Govt to revamp SEZ incentives policy, focus on employment over exports

SEZs may be rechristened as 'employment economic conclaves'

IIP, Industry, manufacturing
Rajesh Bhayani Mumbai
Last Updated : Dec 03 2018 | 1:29 AM IST
The Union commerce and finance ministries are considering revamping Special Economic Zones (SEZs).

The idea is to focus on service sector export and incentivise manufacturing, with stress being shifted from export to employment. A report on this was given early last week by a committee headed by Baba Kalyani, chairman of Bharat Forge. 

Its major recommendations include temoval of sunset clauses for services SEZs (including international financial centres) and for job-based incentives to address issues that might not stand with Wolrd Trade Organization (WTO) rules. 

A government official said: “The suggestions are very constructive and the commerce ministry will immediately begin formal consultations with the finance and other ministries, so that implementation of the committee’s recommendations could be done without delay.” 

The committee was set up in June by the commerce ministry, to ensure the SEZ policy was compatible with WTO rules, after the US governemnt challenged India’s export subsidy programme at the multilateral trade body. 
To address this, the panel has proposed SEZs be renamed 'Employment Economic Conclaves' and incentives be based on the employment generated. This will be crucial for manufacturing sector units in these zones and the export compulsion on them should be relaxed when the emphasis is on employment. Manufacturing units in SEZs now have a sunset clause for incentives; those set up after April 2020 will not receive tax benefits. If incentives are given on the basis of employment generation, the WTO concerns can be addressed.

For services sector SEZs, the panel says those other than information technology and IT-enabled services also be promoted. Such as health care, financial services, legal, repair and design services. With no sunset clause. Job-based incentives should be there for services SEZs, too.
An SEZ official says with the sunset clause from 2020, some leading global financial centres' officials (including from Dubai and Singapore) are coming to India to market their platforms, inviting Indian units to set up shop there. 
Several recommendations were made to promote services which can create large numbers of jobs and economic activity. They include setting up of global services delivery centres, global innovation hubs, global payment services hubs, design & innovation hubs, data and research services and others.

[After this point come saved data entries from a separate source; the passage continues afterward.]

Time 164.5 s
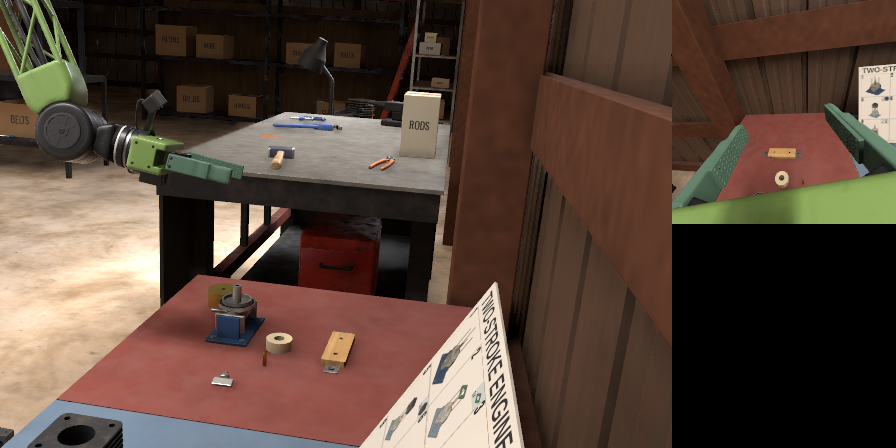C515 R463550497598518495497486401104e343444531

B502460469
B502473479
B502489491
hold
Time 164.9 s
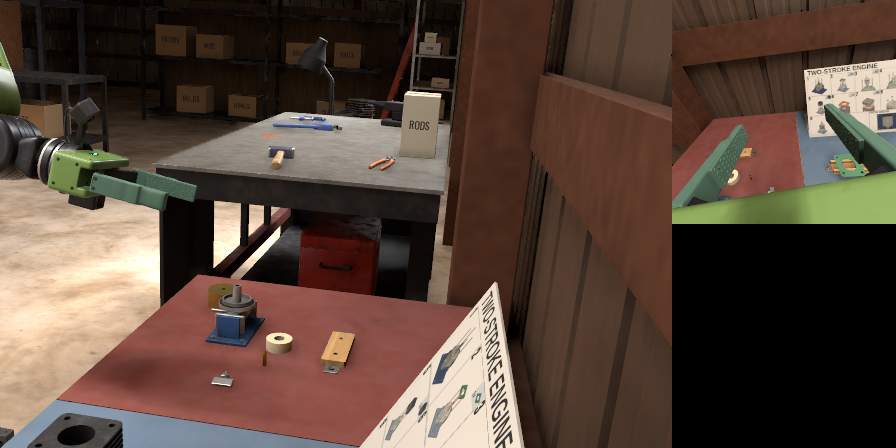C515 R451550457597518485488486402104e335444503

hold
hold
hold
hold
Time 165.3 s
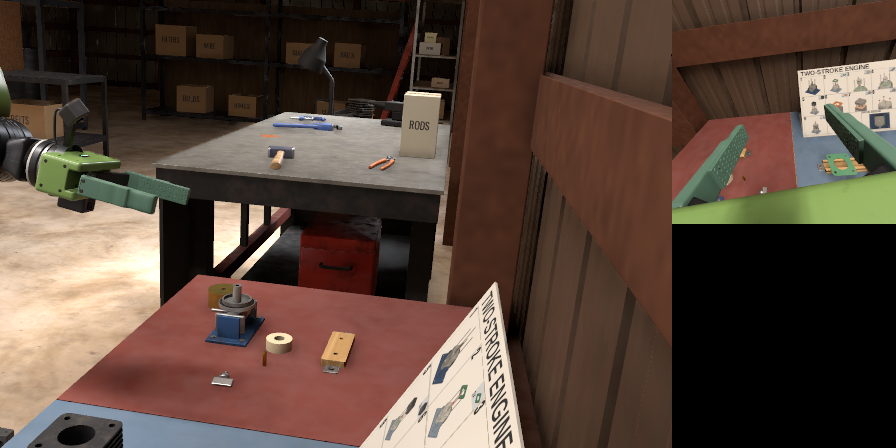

The committee has also considered the potential of the International Financial Services Centre with a Multi Services SEZ at GIFT City, Gujarat, to bring in global financial service businesses, if the required regulations and tax framework it provides is comparable to other global centres. It has proposed a unified regulator for the financial sector at GIFT, also recommended by the Reserve Bank. The central government is said to be finalising a Bill to change the regulatory regime for IFSC.

It also wants the IFSC to have single-window approvals, time-bound responses and advance rulings on taxes for units coming up there. It would like the IFSC SEZ to become a hub for global financial & allied services, aircraft/shipping leasing and financing of international reinsurance, bullion trading, global fund businesses, legal services and so on. Lots of businesses in these are shifting to global markets and international finance centres.